LRD guides and handbook September 2012

Disciplinary and grievance procedures - a practical guide for union reps

Chapter 10

Who hears the appeal?

The Acas Code requires the appeal to be dealt with impartially by a manager who has not had prior involvement with the case at all. The Guidance says that wherever possible, the manager hearing the appeal should be senior to the one who made the decision under appeal.

If the manager hearing the appeal confers with the manager who made the dismissal decision, this can make the dismissal unfair (Campion v Hamworthy Engineering [1987] ICR 966).

Points to check include:

• has the employee received all the necessary information about how the appeal is to operate, in good time;

• have draft minutes from the original hearing been produced for comment in good time before the appeal hearing to enable the member to prepare properly;

• what information do the appeal panel need and what documents or evidence have they been given on which to base their decision?

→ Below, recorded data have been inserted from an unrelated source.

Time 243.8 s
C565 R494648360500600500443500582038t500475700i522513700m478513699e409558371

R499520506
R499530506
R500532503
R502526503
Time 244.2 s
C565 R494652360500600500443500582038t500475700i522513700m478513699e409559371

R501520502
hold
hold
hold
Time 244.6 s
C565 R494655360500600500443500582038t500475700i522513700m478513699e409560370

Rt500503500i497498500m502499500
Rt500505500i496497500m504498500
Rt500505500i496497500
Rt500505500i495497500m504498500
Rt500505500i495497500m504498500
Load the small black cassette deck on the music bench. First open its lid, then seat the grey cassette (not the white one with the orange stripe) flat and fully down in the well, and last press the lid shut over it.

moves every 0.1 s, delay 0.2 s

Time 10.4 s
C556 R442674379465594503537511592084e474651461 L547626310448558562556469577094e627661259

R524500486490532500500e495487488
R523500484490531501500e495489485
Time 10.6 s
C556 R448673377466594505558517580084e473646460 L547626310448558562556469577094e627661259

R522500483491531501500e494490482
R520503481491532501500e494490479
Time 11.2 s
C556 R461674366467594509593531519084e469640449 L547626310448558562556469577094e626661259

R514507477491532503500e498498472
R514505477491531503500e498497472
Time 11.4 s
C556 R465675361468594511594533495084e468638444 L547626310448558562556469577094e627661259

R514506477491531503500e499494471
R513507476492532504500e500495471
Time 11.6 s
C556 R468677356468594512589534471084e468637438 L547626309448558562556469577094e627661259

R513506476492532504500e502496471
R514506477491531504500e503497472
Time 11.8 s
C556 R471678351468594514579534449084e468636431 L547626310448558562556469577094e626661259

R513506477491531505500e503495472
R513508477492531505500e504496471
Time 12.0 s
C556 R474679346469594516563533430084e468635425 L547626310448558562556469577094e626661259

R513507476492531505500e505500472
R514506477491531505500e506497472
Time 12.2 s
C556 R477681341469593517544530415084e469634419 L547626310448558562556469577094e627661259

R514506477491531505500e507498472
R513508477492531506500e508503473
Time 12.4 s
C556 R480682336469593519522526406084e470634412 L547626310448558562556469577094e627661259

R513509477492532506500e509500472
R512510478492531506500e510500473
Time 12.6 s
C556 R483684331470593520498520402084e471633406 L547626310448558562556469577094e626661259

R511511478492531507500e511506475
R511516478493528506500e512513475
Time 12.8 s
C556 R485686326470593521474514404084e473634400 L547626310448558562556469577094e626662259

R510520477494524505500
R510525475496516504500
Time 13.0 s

The date of dismissal is not changed by lodging an appeal. The fact that an employee is appealing against a dismissal does not affect the date of termination of the employment, which remains the original date of dismissal.

Any tribunal claim must be issued within three months of the dismissal date, even if the appeal process is still on-going. If the deadline for bringing an unfair dismissal claim is missed for this reason, the claim is unlikely to be allowed (Remploy Limited v Brain UKEAT/0465/10).